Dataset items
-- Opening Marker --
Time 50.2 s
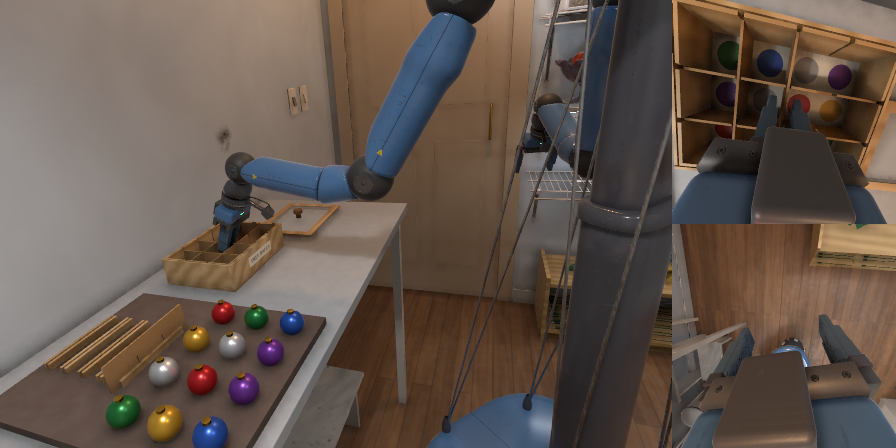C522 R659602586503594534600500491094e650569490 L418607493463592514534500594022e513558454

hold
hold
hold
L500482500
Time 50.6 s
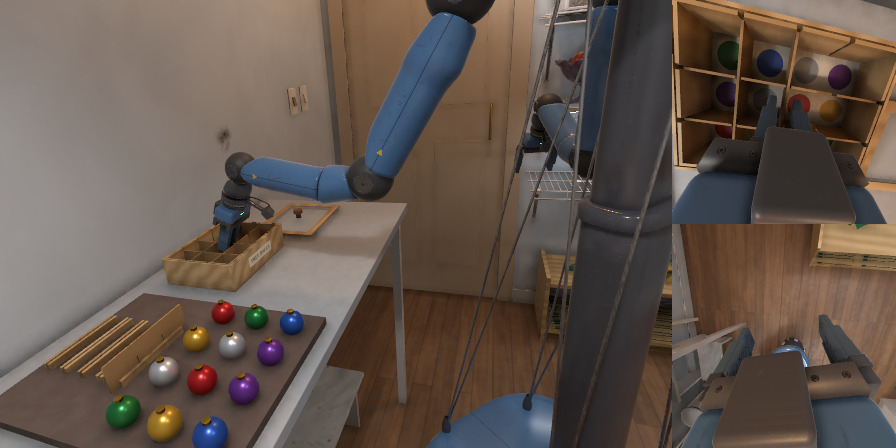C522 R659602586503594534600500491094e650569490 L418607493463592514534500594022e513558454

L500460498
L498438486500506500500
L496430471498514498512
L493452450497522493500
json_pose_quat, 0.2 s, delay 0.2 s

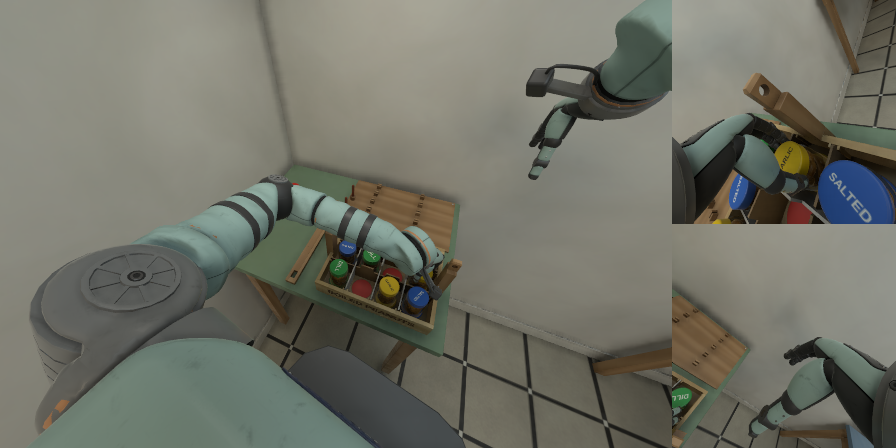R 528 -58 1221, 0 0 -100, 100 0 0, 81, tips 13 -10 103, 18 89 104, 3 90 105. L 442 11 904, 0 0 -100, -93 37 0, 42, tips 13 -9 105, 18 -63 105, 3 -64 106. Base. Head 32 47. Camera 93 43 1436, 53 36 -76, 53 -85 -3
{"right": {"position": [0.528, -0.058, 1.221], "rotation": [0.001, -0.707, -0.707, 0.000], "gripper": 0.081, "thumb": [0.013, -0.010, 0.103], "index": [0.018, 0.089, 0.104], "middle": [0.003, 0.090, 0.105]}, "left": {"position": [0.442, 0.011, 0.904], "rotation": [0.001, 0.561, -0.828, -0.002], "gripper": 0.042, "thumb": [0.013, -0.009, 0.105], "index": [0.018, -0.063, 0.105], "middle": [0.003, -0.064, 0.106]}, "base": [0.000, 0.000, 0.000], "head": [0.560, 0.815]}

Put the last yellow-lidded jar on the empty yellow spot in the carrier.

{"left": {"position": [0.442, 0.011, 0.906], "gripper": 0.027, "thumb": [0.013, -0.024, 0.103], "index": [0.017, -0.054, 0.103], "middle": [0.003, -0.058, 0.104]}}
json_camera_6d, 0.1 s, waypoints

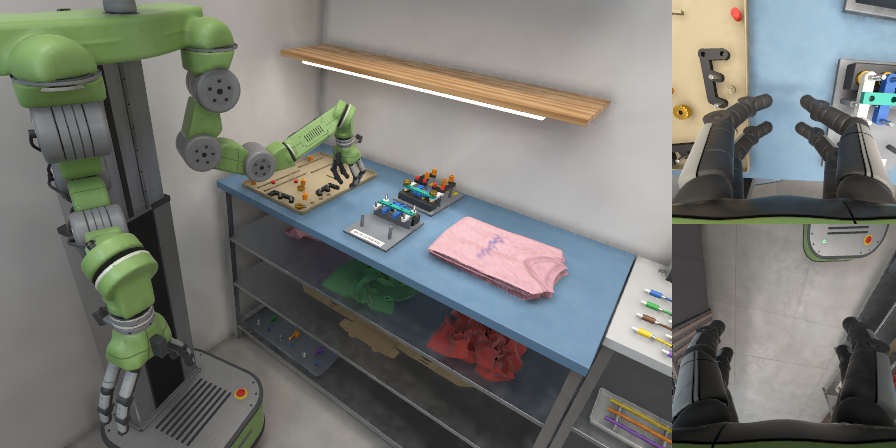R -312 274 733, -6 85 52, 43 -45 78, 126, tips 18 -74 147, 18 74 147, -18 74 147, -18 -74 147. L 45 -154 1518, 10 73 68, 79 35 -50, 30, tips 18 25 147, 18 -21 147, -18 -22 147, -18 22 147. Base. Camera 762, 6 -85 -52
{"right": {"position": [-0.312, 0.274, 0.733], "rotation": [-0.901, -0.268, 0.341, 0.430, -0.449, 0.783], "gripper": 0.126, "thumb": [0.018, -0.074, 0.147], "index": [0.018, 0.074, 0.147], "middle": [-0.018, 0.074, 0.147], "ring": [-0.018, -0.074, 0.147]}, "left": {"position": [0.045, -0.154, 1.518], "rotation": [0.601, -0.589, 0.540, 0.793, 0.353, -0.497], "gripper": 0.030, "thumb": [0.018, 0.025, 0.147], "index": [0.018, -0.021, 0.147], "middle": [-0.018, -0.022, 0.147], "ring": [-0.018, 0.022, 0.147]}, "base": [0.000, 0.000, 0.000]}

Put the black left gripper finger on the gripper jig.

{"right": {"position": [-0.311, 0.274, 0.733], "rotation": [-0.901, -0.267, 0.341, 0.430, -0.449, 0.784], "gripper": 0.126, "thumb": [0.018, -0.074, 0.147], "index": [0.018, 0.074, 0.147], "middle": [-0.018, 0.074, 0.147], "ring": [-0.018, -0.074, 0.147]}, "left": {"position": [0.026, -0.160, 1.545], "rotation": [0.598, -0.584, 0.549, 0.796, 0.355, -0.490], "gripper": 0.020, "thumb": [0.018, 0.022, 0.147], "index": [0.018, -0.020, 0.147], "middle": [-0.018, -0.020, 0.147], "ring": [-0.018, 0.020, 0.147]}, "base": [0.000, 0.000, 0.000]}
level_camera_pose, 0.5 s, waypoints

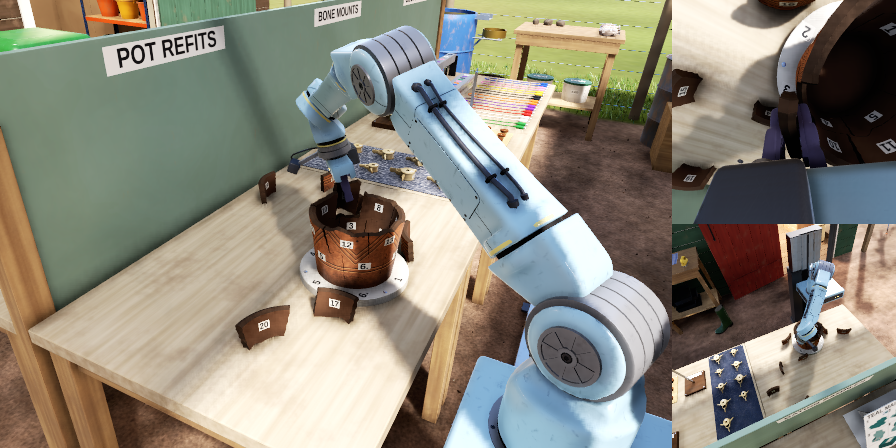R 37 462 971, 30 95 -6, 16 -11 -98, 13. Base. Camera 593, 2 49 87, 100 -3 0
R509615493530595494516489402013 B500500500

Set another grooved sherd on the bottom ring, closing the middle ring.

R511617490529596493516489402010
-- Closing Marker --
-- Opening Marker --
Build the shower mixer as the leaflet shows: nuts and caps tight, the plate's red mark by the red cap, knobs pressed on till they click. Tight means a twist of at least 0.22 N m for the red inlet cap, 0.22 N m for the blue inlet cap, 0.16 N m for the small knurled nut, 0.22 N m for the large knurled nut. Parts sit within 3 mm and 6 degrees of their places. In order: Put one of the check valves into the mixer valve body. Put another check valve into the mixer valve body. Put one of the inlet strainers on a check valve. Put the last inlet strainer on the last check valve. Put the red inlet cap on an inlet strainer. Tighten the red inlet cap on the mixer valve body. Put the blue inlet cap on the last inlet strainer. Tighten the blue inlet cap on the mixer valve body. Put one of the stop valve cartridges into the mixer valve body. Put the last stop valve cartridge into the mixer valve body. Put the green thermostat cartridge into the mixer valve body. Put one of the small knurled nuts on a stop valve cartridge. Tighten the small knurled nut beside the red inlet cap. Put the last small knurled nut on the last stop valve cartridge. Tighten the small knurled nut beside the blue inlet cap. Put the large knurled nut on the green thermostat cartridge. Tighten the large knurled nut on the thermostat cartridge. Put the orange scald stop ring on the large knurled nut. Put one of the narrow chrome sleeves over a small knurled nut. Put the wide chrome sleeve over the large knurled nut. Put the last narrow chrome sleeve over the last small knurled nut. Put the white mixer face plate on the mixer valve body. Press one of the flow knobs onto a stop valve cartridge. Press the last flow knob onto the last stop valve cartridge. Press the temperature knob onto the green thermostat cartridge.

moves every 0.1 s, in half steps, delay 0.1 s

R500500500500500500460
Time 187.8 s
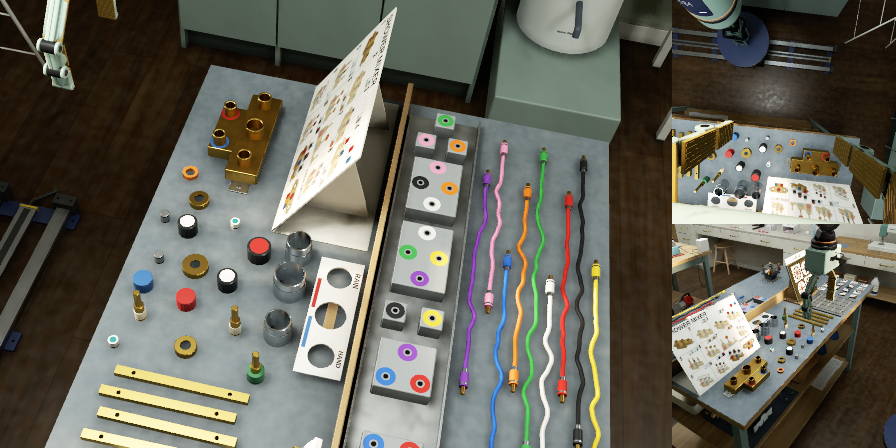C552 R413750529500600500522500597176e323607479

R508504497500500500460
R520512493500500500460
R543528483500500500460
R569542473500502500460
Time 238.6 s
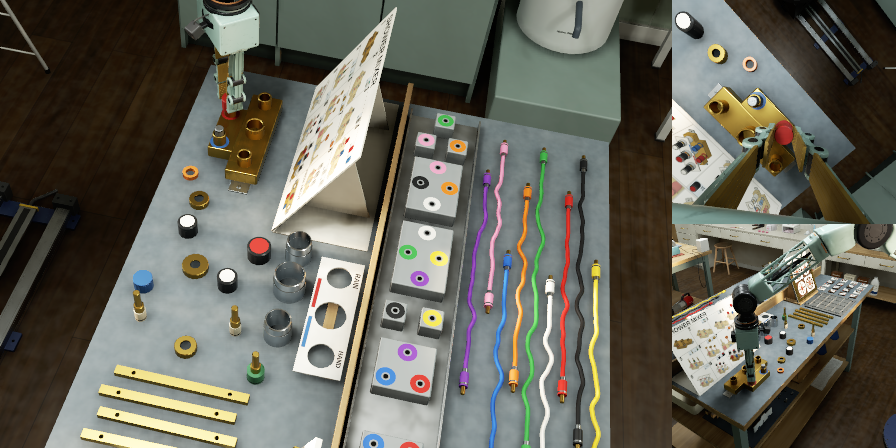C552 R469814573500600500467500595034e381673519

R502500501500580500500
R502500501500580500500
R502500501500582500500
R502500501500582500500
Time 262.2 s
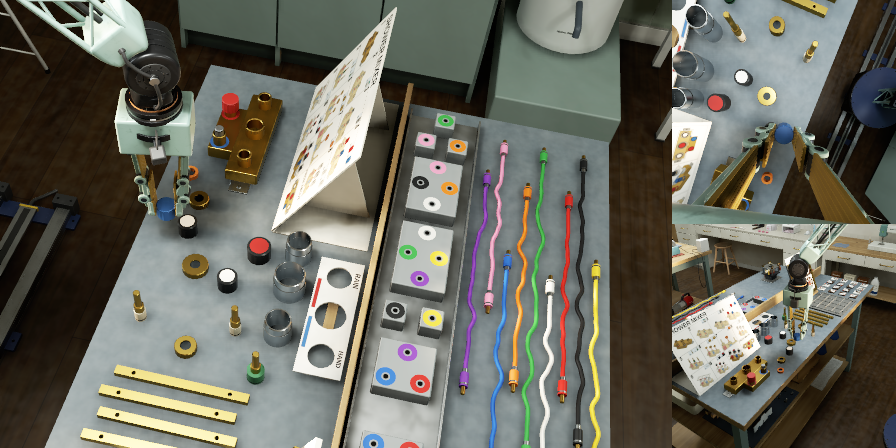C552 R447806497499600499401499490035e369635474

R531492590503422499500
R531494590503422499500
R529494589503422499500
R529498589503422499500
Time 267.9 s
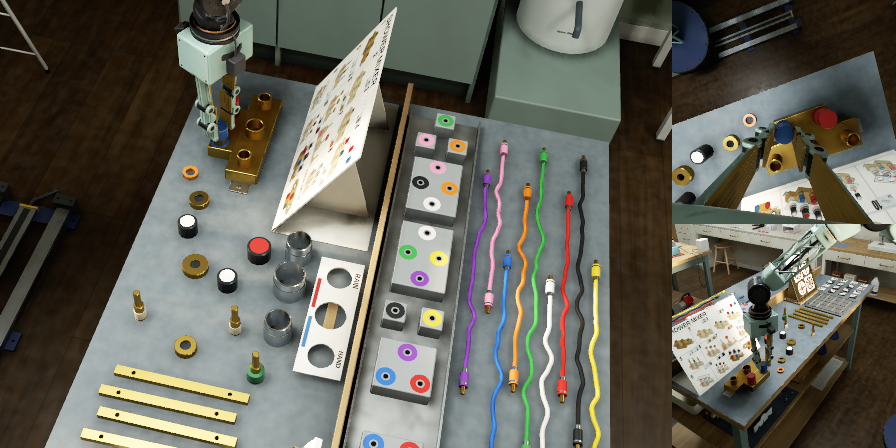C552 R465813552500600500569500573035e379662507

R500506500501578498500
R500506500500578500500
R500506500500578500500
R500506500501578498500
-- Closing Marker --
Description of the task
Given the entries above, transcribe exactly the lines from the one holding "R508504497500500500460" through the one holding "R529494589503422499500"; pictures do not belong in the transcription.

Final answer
R508504497500500500460
R520512493500500500460
R543528483500500500460
R569542473500502500460
Time 238.6 s
C552 R469814573500600500467500595034e381673519

R502500501500580500500
R502500501500580500500
R502500501500582500500
R502500501500582500500
Time 262.2 s
C552 R447806497499600499401499490035e369635474

R531492590503422499500
R531494590503422499500
R529494589503422499500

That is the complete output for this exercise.